Restores a backup from Minio S3 storage with automatic deployment scaling and Kubernetes job
orchestration.

Restore Workflow

When you run stackgraph restore, the CLI performs the following steps:

Backup Selection
- If --latest flag is specified: Automatically fetches the most recent backup from Minio
- If --archive flag is specified: Uses the explicitly provided archive name
User Confirmation (unless --yes is used)
- Warns that restore will PURGE all existing Stackgraph data
- Displays backup file and namespace
- Prompts for confirmation: Do you want to continue? (yes/no):
- Use --yes or -y flag to skip confirmation (useful for automation)
Scale Down Deployments
- Identifies and scales down affected deployments to zero replicas
- Waits for all pods to terminate gracefully
- Stores original replica counts for restoration
Create Kubernetes Resources
- ConfigMap: Contains the restore script and configuration
- Secret: Mounts Minio credentials for S3 access
Job Execution (conditional)
- If --background flag is NOT set:
- Waits for the Kubernetes Job to complete
- Streams job logs to stdout in real-time
- Reports success/failure status
  - If --background flag IS set:
  - Creates the job and returns immediately
- User can monitor job status separately with kubectl
Scale Up Deployments
- Restores deployments to their original replica counts
- Automatically triggered after job completion (or immediately if --background is used)
Cleanup
- Kubernetes Job is automatically cleaned up via TTL (10 minutes after completion)
- PVC remains for troubleshooting and is cleaned up in the next restore

Usage

Usage:
sts-backup settings restore [flags]

Flags:
--archive string Specific archive name to restore (e.g., sts-backup-20251117-1404.sty)
--background Run restore job in background without waiting for completion
-h, --help help for restore
--latest Restore from the most recent backup
-y, --yes Skip confirmation prompt

Example 1: Restore with Background Execution (Interactive).

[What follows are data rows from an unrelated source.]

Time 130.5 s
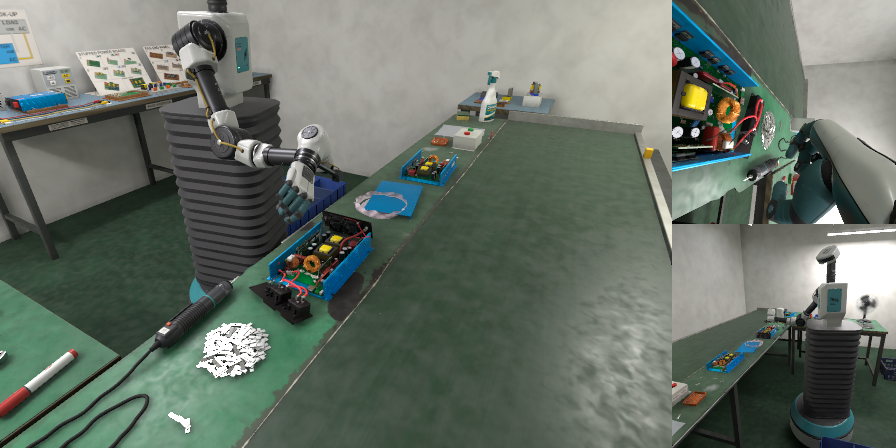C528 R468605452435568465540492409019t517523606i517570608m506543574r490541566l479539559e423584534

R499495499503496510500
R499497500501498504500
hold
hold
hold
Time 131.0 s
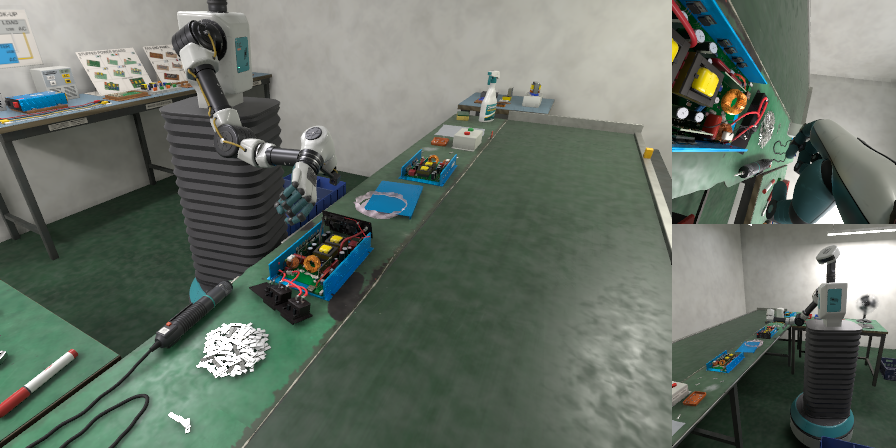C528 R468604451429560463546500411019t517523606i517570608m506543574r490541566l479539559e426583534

❯ go run main.go settings restore --namespace stac-23374-ha --archive sts-backup-20251117-1237.sty --background

Warning: WARNING: Restoring from backup will PURGE all existing Stackgraph (Topology) data!
Warning: This operation cannot be undone.

Backup to restore: sts-backup-20251117-1237.sty
Namespace: stac-23374-ha

Do you want to continue? (yes/no): yes

Scaling down deployments (selector: stackstate.com/connects-to-stackgraph=true)...
✓ Scaled down 9 deployment(s):
  - suse-observability-api (replicas: 1 -> 0)
  - suse-observability-authorization-sync (replicas: 1 -> 0)
  - suse-observability-checks (replicas: 1 -> 0)
  - suse-observability-health-sync (replicas: 1 -> 0)
  - suse-observability-initializer (replicas: 1 -> 0)
  - suse-observability-notification (replicas: 1 -> 0)
  - suse-observability-slicing (replicas: 1 -> 0)
  - suse-observability-state (replicas: 1 -> 0)
  - suse-observability-sync (replicas: 1 -> 0)
✓ Scaled down 0 statefulsets(s):
Waiting for pods to terminate...
Waiting for 2 pod(s) to terminate...
Waiting for 1 pod(s) to terminate...
Waiting for 1 pod(s) to terminate...
Waiting for 1 pod(s) to terminate...
Waiting for 1 pod(s) to terminate...
Waiting for 1 pod(s) to terminate...
Waiting for 1 pod(s) to terminate...
✓ All pods have terminated

Ensuring backup scripts ConfigMap exists...
✓ Backup scripts ConfigMap ready
Ensuring Minio keys secret exists...
✓ Minio keys secret ready

Creating restore job for backup: sts-backup-20251117-1237.sty
✓ Restore job created: settings-restore-20251118t093301

Job is running in background: settings-restore-20251118t093301

Monitoring commands:
  kubectl logs --follow job/settings-restore-20251118t093301 -n stac-23374-ha
  kubectl get job settings-restore-20251118t093301 -n stac-23374-ha

To wait for completion, scaling up the necessary deployments and cleanup, run:
  sts-backup settings check-and-finalize --job settings-restore-20251118t093301 --wait -n stac-23374-ha

Example 2: Restore Latest Backup with automatic approval

❯ go run main.go settings restore --namespace stac-23374-nonha --latest --yes
Finding latest backup...
Setting up port-forward to suse-observability-minio:9000 in namespace stac-23374-nonha...
✓ Port-forward established successfully
Using latest backup: sts-backup-20251117-1404.sty

Scaling down deployments (selector: stackstate.com/connects-to-stackgraph=true)...
✓ Scaled down 1 deployment(s):
  - suse-observability-server (replicas: 1 -> 0)
✓ Scaled down 0 statefulsets(s):
Waiting for pods to terminate...
Waiting for 1 pod(s) to terminate...
Waiting for 1 pod(s) to terminate...
Waiting for 1 pod(s) to terminate...
Waiting for 1 pod(s) to terminate...
Waiting for 1 pod(s) to terminate...
Waiting for 1 pod(s) to terminate...
Waiting for 1 pod(s) to terminate...
Waiting for 1 pod(s) to terminate...
✓ All pods have terminated

Ensuring backup scripts ConfigMap exists...
✓ Backup scripts ConfigMap ready
Ensuring Minio keys secret exists...
✓ Minio keys secret ready

Creating restore job for backup: sts-backup-20251117-1404.sty
✓ Restore job created: settings-restore-20251118t093651

Waiting for restore job to complete (this may take significant amount of time depending on the archive size)...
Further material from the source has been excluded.